Intel has ceased development and contributions including, but not limited to, maintenance, bug fixes, new releases, or updates, to this project.

Intel no longer accepts patches to this project.

If you have an ongoing need to use this project, are interested in independently developing it, or would like to maintain patches for the open source software community, please create your own fork of this project. Murphy resource policy manager

What is Murphy?

Murphy is a centralized resource policy daemon. Murphy assigns system resources to applications in an event-based and centralized way, meaning that resources are given to applications that request them in a priority order.

Murphy works with many different resource domains and is intended to handle cross-domain resource conflicts. An example of this might be an interdependency between power management resources, audio resources, and video resources. If an application requires an instance of all the three resource types to work properly, taking a single one away from it should result in the release of the entire set of resources, since the application anyway requires the whole set to work properly.

Murphy is designed to be extensively scripted and extended. The logic behind the decisions is encoded in the scipts in form of policy rules. These rules will be provided by the system intergrator. The extensions are implemented as Murphy plugins or external domain controllers.

How does Murphy work?

Murphy listens to three input event types:

  1. System events
  2. Application requests
  3. User-provided settings

An input event (such as an application requesting permission to play audio) may change a value in Murphy internal database. This in turn triggers the decision making mechanism. The decision is made and communicated to domain controllers, which enforce the resource limits for different resource domains, and to the applications competing for the resources. Resource-aware applications are expected to comply with the decision, but for some domains the decisions can also be enforced. For the audio domain it might mean stopping or muting the stream that was not allowed to play.

Why is Murphy needed?

The main idea is to move policy responsibilities away from the applications. Automatic arbitration of the available resources is important especially in embedded systems with limited user interaction capabilities.

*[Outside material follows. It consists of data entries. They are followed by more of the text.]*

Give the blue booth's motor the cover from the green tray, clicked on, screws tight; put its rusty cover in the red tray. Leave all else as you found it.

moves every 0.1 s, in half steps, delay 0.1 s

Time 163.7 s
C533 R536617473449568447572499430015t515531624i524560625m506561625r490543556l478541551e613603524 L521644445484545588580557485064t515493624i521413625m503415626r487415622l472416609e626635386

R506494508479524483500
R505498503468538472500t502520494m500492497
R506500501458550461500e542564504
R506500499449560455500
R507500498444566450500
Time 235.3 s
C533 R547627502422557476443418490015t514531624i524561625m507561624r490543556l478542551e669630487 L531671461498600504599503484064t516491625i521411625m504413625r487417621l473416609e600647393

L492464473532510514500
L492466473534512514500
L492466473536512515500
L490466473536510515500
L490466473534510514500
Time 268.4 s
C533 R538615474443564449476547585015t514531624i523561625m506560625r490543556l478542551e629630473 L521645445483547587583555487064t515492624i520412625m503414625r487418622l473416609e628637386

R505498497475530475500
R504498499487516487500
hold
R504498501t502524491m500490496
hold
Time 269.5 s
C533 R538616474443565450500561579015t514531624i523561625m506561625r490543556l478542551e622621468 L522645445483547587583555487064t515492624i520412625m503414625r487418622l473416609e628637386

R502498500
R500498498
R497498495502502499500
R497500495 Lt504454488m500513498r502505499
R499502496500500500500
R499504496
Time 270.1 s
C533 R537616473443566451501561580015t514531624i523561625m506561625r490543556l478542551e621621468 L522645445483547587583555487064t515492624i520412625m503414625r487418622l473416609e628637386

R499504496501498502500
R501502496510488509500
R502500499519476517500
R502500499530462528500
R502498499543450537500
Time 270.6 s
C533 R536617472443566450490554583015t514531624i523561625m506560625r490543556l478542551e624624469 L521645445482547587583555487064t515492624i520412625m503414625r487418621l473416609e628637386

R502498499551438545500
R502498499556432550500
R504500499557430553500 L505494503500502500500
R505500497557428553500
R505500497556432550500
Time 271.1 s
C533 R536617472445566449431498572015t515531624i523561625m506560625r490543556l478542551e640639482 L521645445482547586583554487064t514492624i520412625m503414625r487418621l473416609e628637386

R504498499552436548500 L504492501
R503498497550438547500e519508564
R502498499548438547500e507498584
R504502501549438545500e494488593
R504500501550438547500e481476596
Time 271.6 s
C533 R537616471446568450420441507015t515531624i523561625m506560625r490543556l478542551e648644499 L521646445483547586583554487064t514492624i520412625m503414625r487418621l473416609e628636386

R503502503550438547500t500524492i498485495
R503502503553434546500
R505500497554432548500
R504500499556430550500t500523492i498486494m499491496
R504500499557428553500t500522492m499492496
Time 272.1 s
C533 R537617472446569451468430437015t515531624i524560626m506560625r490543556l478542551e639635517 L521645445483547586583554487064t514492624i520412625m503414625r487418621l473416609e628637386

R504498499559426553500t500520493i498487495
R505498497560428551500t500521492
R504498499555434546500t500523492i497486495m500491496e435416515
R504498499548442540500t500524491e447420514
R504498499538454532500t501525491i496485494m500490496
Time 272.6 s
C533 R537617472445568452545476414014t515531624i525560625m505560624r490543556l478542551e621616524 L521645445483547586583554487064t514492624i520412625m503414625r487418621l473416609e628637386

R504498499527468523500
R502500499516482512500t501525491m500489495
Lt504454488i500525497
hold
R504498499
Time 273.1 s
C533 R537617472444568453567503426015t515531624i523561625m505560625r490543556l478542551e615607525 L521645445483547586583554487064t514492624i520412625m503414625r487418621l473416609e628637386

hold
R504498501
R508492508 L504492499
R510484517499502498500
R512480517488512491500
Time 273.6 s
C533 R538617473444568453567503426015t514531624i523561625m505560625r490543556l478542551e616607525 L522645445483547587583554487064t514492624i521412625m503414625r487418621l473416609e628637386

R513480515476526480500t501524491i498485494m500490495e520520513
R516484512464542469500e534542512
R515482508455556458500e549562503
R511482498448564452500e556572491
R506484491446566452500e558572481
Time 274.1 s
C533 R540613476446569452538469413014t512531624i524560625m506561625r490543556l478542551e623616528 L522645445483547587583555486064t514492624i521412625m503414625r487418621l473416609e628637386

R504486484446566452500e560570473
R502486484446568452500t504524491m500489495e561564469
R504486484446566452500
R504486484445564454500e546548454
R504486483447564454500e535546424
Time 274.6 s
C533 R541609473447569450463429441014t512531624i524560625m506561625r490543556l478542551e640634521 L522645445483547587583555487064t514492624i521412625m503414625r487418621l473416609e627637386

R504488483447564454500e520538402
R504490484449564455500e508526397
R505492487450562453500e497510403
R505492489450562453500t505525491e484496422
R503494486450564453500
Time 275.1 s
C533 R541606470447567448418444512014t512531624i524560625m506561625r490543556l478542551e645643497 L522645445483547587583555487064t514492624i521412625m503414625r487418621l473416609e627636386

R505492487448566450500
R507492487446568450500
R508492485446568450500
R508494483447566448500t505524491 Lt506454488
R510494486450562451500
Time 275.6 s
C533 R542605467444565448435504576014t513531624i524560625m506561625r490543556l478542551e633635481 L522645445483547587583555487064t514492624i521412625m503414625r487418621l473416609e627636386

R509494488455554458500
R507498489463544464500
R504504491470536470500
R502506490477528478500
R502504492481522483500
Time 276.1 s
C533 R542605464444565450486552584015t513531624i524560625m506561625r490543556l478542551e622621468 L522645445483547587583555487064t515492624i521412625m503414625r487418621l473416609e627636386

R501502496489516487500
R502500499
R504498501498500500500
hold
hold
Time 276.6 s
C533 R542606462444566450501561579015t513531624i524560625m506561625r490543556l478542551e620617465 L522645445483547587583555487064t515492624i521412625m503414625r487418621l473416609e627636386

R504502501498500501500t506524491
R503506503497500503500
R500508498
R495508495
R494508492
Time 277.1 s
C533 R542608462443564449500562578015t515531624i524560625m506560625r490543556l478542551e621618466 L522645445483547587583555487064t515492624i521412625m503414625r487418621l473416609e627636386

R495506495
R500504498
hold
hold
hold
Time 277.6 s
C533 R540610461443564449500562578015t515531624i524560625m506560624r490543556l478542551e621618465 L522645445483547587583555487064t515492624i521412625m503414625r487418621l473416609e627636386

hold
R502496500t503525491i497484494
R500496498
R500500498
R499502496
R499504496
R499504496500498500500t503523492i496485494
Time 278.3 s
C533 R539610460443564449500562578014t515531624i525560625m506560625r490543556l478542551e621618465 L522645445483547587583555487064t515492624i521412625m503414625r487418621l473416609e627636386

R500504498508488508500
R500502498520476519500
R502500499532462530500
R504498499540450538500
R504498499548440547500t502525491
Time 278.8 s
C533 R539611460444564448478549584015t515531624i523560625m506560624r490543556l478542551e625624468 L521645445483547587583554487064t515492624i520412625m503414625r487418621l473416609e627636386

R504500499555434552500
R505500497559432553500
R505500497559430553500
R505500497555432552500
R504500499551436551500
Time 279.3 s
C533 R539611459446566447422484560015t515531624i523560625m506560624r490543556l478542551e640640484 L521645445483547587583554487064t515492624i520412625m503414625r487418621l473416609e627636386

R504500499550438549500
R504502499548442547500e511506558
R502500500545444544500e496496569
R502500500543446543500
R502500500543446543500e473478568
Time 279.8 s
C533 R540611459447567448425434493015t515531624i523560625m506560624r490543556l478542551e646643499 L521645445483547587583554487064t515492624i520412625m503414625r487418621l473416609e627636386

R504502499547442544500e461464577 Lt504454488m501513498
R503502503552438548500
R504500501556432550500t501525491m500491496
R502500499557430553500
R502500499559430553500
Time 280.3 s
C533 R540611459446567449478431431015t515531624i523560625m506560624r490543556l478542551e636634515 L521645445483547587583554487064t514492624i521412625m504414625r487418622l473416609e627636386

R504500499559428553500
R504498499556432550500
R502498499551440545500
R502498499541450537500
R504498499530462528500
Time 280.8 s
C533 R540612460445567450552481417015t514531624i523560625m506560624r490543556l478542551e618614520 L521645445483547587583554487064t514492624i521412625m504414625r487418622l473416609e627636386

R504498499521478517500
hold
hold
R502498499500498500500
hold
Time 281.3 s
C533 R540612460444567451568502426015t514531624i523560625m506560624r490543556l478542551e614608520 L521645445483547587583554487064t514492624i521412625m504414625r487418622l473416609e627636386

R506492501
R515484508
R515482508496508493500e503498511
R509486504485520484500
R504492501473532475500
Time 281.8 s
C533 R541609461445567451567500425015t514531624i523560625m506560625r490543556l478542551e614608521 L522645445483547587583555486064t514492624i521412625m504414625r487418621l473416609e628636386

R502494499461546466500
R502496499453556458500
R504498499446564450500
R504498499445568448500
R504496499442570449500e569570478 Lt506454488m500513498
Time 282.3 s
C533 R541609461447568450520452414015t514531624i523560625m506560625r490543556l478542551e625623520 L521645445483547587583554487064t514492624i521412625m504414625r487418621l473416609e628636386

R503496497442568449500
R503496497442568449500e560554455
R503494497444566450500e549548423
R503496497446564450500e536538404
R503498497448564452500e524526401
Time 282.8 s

The applications need to decide by themselves who can access the limited resources if there is no centralized resource manager. In order to do this, all applications have to:

  • understand the resource limits in the system (both software and hardware)
  • follow other applications' access to the resources
  • define application priorities for resource access; who can access the resource is there is a conflict?
  • handle exceptional cases, such as non-resource aware applications accessing the limited resources

It is clear that it is extremely difficult for the applications to cooperate in this way, and implementing and maintaining this support for every single application running on a system is a huge undertaking. Changing a policy would require changes to all applications. But if the applications offload the resource policing responsibilities to a central resource manager, the applications only need to use a well-defined resource API to request access to resources and follow the resource status. In order to do a policy change, the system integrator only needs to change the policy in resource manager configuration, and the desired behavior should automatically follow.

Compilation of Murphy

Detailed information on building Murphy, the dependencies and options can be found at the documentation.

In general, Murphy is an Autotools-based project, so users who have used Autotools before should be relatively "at home" with the process of generating the configure script as well as configuring and compiling Murphy.